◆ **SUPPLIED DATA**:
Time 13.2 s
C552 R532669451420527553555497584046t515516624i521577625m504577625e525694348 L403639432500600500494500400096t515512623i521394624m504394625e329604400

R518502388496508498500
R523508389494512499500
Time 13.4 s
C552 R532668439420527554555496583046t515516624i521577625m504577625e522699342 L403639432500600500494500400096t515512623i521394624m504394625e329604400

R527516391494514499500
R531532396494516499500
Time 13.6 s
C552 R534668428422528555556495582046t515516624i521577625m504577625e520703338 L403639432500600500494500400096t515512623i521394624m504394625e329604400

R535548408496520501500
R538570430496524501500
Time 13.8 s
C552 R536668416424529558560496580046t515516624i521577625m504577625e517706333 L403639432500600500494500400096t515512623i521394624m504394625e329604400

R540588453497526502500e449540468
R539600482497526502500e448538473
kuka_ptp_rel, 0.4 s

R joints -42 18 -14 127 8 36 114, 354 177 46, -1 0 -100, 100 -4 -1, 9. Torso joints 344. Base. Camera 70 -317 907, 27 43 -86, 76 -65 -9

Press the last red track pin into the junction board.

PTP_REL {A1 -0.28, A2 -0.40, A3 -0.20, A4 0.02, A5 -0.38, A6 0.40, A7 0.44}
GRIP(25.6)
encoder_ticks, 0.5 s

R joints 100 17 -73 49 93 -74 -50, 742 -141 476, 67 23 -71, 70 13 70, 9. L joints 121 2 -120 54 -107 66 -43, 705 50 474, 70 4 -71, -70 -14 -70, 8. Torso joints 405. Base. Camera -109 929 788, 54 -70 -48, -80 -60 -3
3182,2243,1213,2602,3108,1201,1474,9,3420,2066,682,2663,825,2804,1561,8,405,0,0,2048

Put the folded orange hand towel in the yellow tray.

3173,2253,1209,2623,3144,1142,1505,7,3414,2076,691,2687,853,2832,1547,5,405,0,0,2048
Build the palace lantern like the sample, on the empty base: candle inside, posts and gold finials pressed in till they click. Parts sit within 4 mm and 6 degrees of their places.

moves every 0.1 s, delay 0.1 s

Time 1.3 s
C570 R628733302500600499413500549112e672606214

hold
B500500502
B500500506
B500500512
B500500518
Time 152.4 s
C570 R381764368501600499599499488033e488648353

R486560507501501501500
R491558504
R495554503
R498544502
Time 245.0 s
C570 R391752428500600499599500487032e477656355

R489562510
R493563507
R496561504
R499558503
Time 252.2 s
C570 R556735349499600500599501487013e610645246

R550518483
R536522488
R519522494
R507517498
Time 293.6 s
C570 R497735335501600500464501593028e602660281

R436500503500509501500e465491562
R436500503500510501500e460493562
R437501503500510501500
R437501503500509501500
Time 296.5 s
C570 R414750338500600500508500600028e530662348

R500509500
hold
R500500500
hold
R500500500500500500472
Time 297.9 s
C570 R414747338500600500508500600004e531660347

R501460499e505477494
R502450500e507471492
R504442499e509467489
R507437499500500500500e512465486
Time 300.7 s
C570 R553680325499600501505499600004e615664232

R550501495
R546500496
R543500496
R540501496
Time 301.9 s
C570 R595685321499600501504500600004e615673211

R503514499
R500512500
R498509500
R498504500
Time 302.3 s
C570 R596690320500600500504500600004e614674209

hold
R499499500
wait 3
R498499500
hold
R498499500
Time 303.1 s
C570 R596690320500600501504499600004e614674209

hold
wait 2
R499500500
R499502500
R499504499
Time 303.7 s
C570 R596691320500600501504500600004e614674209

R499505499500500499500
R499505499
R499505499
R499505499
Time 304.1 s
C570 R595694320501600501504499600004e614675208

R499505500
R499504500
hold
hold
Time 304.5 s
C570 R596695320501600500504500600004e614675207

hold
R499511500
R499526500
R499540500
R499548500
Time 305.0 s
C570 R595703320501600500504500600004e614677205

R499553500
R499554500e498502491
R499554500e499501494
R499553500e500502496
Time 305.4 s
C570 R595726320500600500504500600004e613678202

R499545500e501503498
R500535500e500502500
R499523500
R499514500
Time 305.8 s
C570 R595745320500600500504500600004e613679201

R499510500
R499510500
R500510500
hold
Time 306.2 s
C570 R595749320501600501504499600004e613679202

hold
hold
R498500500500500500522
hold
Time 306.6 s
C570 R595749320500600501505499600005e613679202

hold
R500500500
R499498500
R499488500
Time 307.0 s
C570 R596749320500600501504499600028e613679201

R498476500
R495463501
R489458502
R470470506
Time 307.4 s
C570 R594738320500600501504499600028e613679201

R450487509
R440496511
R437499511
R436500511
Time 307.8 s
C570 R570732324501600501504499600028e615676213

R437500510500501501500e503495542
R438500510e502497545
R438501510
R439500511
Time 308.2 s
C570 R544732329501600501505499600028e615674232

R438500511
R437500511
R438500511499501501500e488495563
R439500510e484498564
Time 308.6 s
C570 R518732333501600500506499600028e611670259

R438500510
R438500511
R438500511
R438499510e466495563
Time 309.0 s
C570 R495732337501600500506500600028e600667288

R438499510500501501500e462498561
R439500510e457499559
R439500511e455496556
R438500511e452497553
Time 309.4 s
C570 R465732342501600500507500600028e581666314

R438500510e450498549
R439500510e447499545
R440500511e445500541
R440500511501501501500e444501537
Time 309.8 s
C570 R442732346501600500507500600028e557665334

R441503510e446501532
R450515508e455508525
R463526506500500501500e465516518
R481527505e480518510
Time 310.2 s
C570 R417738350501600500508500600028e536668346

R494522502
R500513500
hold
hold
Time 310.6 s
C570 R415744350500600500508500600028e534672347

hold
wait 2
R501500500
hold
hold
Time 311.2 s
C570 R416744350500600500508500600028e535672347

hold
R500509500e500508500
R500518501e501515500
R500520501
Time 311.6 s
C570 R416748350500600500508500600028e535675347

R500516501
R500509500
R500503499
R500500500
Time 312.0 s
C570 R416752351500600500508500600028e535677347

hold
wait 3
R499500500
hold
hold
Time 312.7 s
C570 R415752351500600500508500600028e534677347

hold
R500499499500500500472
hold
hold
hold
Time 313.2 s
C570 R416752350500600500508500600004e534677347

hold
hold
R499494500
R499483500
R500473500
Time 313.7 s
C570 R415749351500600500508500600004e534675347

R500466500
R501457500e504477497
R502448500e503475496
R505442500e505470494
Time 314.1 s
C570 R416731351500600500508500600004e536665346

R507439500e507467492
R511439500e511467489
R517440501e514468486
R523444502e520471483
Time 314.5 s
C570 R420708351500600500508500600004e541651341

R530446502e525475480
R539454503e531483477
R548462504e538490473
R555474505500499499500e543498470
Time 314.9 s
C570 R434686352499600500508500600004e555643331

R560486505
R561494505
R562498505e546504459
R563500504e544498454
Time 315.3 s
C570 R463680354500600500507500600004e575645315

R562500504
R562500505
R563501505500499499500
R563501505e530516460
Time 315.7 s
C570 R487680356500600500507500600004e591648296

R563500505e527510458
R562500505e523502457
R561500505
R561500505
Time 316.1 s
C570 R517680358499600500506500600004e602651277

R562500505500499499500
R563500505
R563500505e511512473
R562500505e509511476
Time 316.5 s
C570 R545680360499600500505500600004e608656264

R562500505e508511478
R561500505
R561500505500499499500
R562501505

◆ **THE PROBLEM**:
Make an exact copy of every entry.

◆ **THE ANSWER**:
Time 13.2 s
C552 R532669451420527553555497584046t515516624i521577625m504577625e525694348 L403639432500600500494500400096t515512623i521394624m504394625e329604400

R518502388496508498500
R523508389494512499500
Time 13.4 s
C552 R532668439420527554555496583046t515516624i521577625m504577625e522699342 L403639432500600500494500400096t515512623i521394624m504394625e329604400

R527516391494514499500
R531532396494516499500
Time 13.6 s
C552 R534668428422528555556495582046t515516624i521577625m504577625e520703338 L403639432500600500494500400096t515512623i521394624m504394625e329604400

R535548408496520501500
R538570430496524501500
Time 13.8 s
C552 R536668416424529558560496580046t515516624i521577625m504577625e517706333 L403639432500600500494500400096t515512623i521394624m504394625e329604400

R540588453497526502500e449540468
R539600482497526502500e448538473
kuka_ptp_rel, 0.4 s

R joints -42 18 -14 127 8 36 114, 354 177 46, -1 0 -100, 100 -4 -1, 9. Torso joints 344. Base. Camera 70 -317 907, 27 43 -86, 76 -65 -9

Press the last red track pin into the junction board.

PTP_REL {A1 -0.28, A2 -0.40, A3 -0.20, A4 0.02, A5 -0.38, A6 0.40, A7 0.44}
GRIP(25.6)
encoder_ticks, 0.5 s

R joints 100 17 -73 49 93 -74 -50, 742 -141 476, 67 23 -71, 70 13 70, 9. L joints 121 2 -120 54 -107 66 -43, 705 50 474, 70 4 -71, -70 -14 -70, 8. Torso joints 405. Base. Camera -109 929 788, 54 -70 -48, -80 -60 -3
3182,2243,1213,2602,3108,1201,1474,9,3420,2066,682,2663,825,2804,1561,8,405,0,0,2048

Put the folded orange hand towel in the yellow tray.

3173,2253,1209,2623,3144,1142,1505,7,3414,2076,691,2687,853,2832,1547,5,405,0,0,2048
Build the palace lantern like the sample, on the empty base: candle inside, posts and gold finials pressed in till they click. Parts sit within 4 mm and 6 degrees of their places.

moves every 0.1 s, delay 0.1 s

Time 1.3 s
C570 R628733302500600499413500549112e672606214

hold
B500500502
B500500506
B500500512
B500500518
Time 152.4 s
C570 R381764368501600499599499488033e488648353

R486560507501501501500
R491558504
R495554503
R498544502
Time 245.0 s
C570 R391752428500600499599500487032e477656355

R489562510
R493563507
R496561504
R499558503
Time 252.2 s
C570 R556735349499600500599501487013e610645246

R550518483
R536522488
R519522494
R507517498
Time 293.6 s
C570 R497735335501600500464501593028e602660281

R436500503500509501500e465491562
R436500503500510501500e460493562
R437501503500510501500
R437501503500509501500
Time 296.5 s
C570 R414750338500600500508500600028e530662348

R500509500
hold
R500500500
hold
R500500500500500500472
Time 297.9 s
C570 R414747338500600500508500600004e531660347

R501460499e505477494
R502450500e507471492
R504442499e509467489
R507437499500500500500e512465486
Time 300.7 s
C570 R553680325499600501505499600004e615664232

R550501495
R546500496
R543500496
R540501496
Time 301.9 s
C570 R595685321499600501504500600004e615673211

R503514499
R500512500
R498509500
R498504500
Time 302.3 s
C570 R596690320500600500504500600004e614674209

hold
R499499500
wait 3
R498499500
hold
R498499500
Time 303.1 s
C570 R596690320500600501504499600004e614674209

hold
wait 2
R499500500
R499502500
R499504499
Time 303.7 s
C570 R596691320500600501504500600004e614674209

R499505499500500499500
R499505499
R499505499
R499505499
Time 304.1 s
C570 R595694320501600501504499600004e614675208

R499505500
R499504500
hold
hold
Time 304.5 s
C570 R596695320501600500504500600004e614675207

hold
R499511500
R499526500
R499540500
R499548500
Time 305.0 s
C570 R595703320501600500504500600004e614677205

R499553500
R499554500e498502491
R499554500e499501494
R499553500e500502496
Time 305.4 s
C570 R595726320500600500504500600004e613678202

R499545500e501503498
R500535500e500502500
R499523500
R499514500
Time 305.8 s
C570 R595745320500600500504500600004e613679201

R499510500
R499510500
R500510500
hold
Time 306.2 s
C570 R595749320501600501504499600004e613679202

hold
hold
R498500500500500500522
hold
Time 306.6 s
C570 R595749320500600501505499600005e613679202

hold
R500500500
R499498500
R499488500
Time 307.0 s
C570 R596749320500600501504499600028e613679201

R498476500
R495463501
R489458502
R470470506
Time 307.4 s
C570 R594738320500600501504499600028e613679201

R450487509
R440496511
R437499511
R436500511
Time 307.8 s
C570 R570732324501600501504499600028e615676213

R437500510500501501500e503495542
R438500510e502497545
R438501510
R439500511
Time 308.2 s
C570 R544732329501600501505499600028e615674232

R438500511
R437500511
R438500511499501501500e488495563
R439500510e484498564
Time 308.6 s
C570 R518732333501600500506499600028e611670259

R438500510
R438500511
R438500511
R438499510e466495563
Time 309.0 s
C570 R495732337501600500506500600028e600667288

R438499510500501501500e462498561
R439500510e457499559
R439500511e455496556
R438500511e452497553
Time 309.4 s
C570 R465732342501600500507500600028e581666314

R438500510e450498549
R439500510e447499545
R440500511e445500541
R440500511501501501500e444501537
Time 309.8 s
C570 R442732346501600500507500600028e557665334

R441503510e446501532
R450515508e455508525
R463526506500500501500e465516518
R481527505e480518510
Time 310.2 s
C570 R417738350501600500508500600028e536668346

R494522502
R500513500
hold
hold
Time 310.6 s
C570 R415744350500600500508500600028e534672347

hold
wait 2
R501500500
hold
hold
Time 311.2 s
C570 R416744350500600500508500600028e535672347

hold
R500509500e500508500
R500518501e501515500
R500520501
Time 311.6 s
C570 R416748350500600500508500600028e535675347

R500516501
R500509500
R500503499
R500500500
Time 312.0 s
C570 R416752351500600500508500600028e535677347

hold
wait 3
R499500500
hold
hold
Time 312.7 s
C570 R415752351500600500508500600028e534677347

hold
R500499499500500500472
hold
hold
hold
Time 313.2 s
C570 R416752350500600500508500600004e534677347

hold
hold
R499494500
R499483500
R500473500
Time 313.7 s
C570 R415749351500600500508500600004e534675347

R500466500
R501457500e504477497
R502448500e503475496
R505442500e505470494
Time 314.1 s
C570 R416731351500600500508500600004e536665346

R507439500e507467492
R511439500e511467489
R517440501e514468486
R523444502e520471483
Time 314.5 s
C570 R420708351500600500508500600004e541651341

R530446502e525475480
R539454503e531483477
R548462504e538490473
R555474505500499499500e543498470
Time 314.9 s
C570 R434686352499600500508500600004e555643331

R560486505
R561494505
R562498505e546504459
R563500504e544498454
Time 315.3 s
C570 R463680354500600500507500600004e575645315

R562500504
R562500505
R563501505500499499500
R563501505e530516460
Time 315.7 s
C570 R487680356500600500507500600004e591648296

R563500505e527510458
R562500505e523502457
R561500505
R561500505
Time 316.1 s
C570 R517680358499600500506500600004e602651277

R562500505500499499500
R563500505
R563500505e511512473
R562500505e509511476
Time 316.5 s
C570 R545680360499600500505500600004e608656264

R562500505e508511478
R561500505
R561500505500499499500
R562501505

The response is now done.